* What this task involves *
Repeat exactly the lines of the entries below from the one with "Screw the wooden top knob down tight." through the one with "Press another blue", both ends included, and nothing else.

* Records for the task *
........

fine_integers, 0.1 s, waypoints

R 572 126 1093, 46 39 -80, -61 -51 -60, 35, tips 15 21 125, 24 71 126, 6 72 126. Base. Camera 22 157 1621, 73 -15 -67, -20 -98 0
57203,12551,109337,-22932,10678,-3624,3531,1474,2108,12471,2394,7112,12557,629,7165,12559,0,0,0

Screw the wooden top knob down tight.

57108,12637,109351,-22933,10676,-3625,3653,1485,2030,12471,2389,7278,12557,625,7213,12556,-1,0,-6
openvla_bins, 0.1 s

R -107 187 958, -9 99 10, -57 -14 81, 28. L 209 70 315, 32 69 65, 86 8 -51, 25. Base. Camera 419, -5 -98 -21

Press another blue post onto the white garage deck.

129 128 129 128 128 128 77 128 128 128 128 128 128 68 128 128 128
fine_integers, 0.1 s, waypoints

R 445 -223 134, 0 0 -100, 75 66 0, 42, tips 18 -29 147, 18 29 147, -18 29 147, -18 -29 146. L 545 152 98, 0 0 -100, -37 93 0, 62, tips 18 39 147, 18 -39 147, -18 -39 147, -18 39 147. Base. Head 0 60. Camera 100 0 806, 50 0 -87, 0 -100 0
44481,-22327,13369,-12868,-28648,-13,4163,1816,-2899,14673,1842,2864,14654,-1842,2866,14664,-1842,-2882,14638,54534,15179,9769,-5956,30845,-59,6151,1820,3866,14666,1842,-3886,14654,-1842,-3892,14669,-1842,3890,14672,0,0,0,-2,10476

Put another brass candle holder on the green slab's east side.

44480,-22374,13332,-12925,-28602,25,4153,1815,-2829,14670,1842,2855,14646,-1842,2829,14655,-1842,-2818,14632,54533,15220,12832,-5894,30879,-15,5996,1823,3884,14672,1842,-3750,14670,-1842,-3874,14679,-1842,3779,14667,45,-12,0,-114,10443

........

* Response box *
Screw the wooden top knob down tight.

57108,12637,109351,-22933,10676,-3625,3653,1485,2030,12471,2389,7278,12557,625,7213,12556,-1,0,-6
openvla_bins, 0.1 s

R -107 187 958, -9 99 10, -57 -14 81, 28. L 209 70 315, 32 69 65, 86 8 -51, 25. Base. Camera 419, -5 -98 -21

Press another blue post onto the white garage deck.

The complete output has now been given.